As I remembered this I noticed that you do not need 2 buffers, but only one with 2 read pointers. It seems even simpler than I remembered earlier.

The obvious drawback is that the input and output sampling frequencies are different.

Regards.

That is a really neat, simple design. I might give it a go!

[emece67]

.

[BrianHG]

Do you have more info on this ?

• Write samples at a given sampling frequency onto a circular buffer.
• Read samples from such circular buffer at a different sampling frequency. This will change the pitch maintaining harmony
• The WR and RD pointers to the buffer will walk the buffer at different speeds (obviously), when they point to the same sample a glitch will be heard. This is because:
• If the read pointer overtakes the write pointer, then it reads a sample it has read before, instead of a new, not yet available, sample
• If the write pointer overtakes the read pointer, then the soon to be read sample is overwritten by a new one, as the buffer is overrun
• In order to not hear such glitches you modulate the amplitude of the output samples. The amplitude varies linearly as a function of the distance between the 2 pointers. When they are coincident the modulation is 0. When they are n/2 samples apart (n being the buffer length) the modulation is 1. You do not hear the glitches because you decrease the volume to 0 when they occur
• But you will now hear such periodic volume variations. To avoid them you use a pair of read pointers n/2 samples apart (n being the buffer length). When one gives 0 volume (and produces a not perceivable glitch) the other gives maximum volume and no glitch. The output of the circuit is the sum of the modulated samples from the 2 RD pointers. As the modulation varies linearly and both channels are interleaved the overall amplitude is constant over time and no modulation is heard
• You can get better results with more read pointers (say 8 pointers n/8 samples apart).

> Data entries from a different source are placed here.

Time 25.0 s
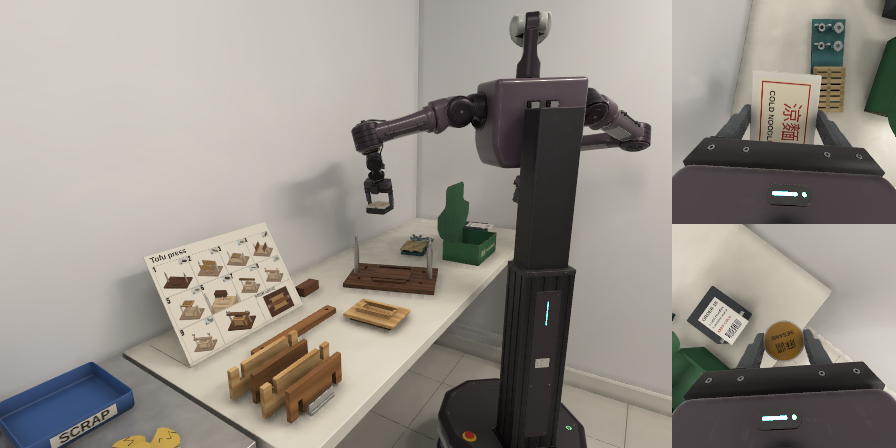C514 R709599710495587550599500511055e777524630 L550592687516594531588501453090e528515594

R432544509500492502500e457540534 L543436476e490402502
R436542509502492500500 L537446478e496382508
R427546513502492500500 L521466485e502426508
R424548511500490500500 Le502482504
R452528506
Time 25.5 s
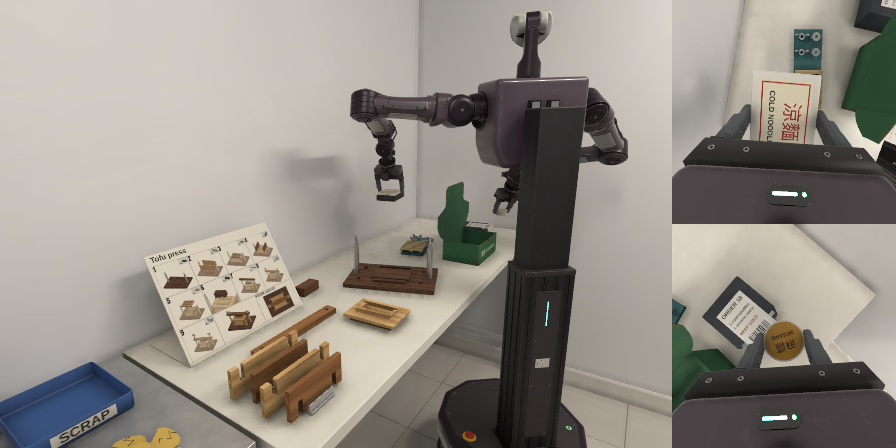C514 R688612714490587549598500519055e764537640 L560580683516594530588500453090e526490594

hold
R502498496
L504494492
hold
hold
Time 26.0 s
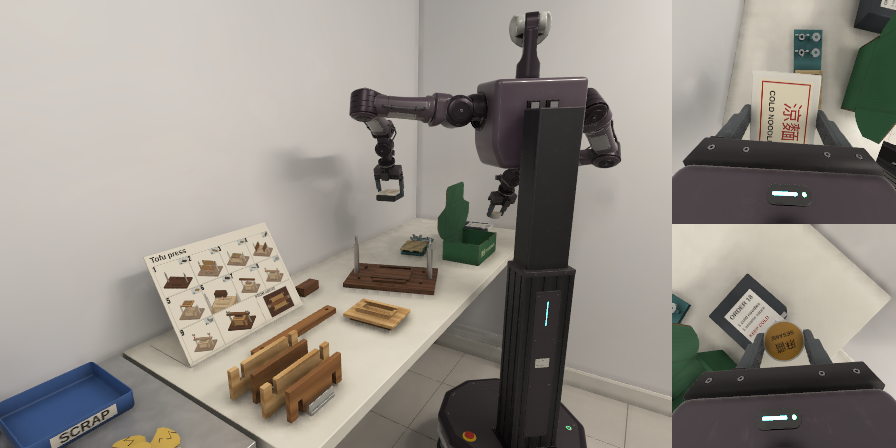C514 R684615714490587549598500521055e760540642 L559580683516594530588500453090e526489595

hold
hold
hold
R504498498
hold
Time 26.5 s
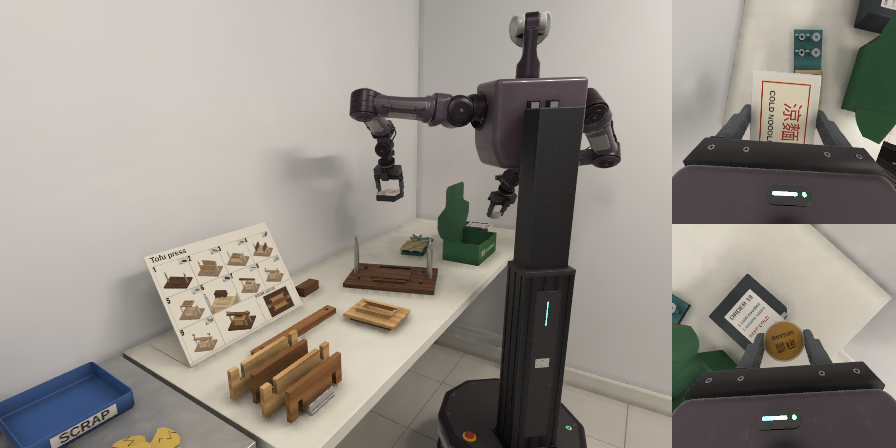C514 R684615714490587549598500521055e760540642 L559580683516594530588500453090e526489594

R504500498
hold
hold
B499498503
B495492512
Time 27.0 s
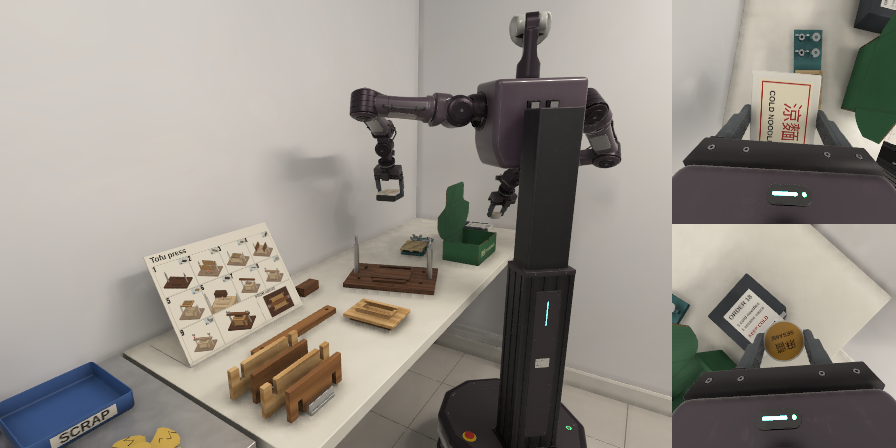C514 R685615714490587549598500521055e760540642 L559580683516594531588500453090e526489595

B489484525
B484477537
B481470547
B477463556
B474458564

As I remembered this I noticed that you do not need 2 buffers, but only one with 2 read pointers. It seems even simpler than I remembered earlier.

The obvious drawback is that the input and output sampling frequencies are different.

Regards.

Déjà vu....
I've seen almost identical to this (inverted in function by keeping the read & write speeds are identical, but shifting the read position in such a loop) in an old Panasonic digital tapeless answering machine patent which allowed playback speed/tempo adjustments while maintaining a constant pitch.

Anyways, the king of auto-tune tools, Melodyne 4, (free functional demo) is located here: https://www.celemony.com/en/trial

Of just Youtube Melodyne 4 examples to see what it does...
Example: https://youtu.be/DiW6XVFeFgo?t=415

[mrflibble]

That is a really neat, simple design. I might give it a go!

In stereo where available. Nice design! Perfectly suited for a fun bit of experimentation, without breaking the project-time-budget bank.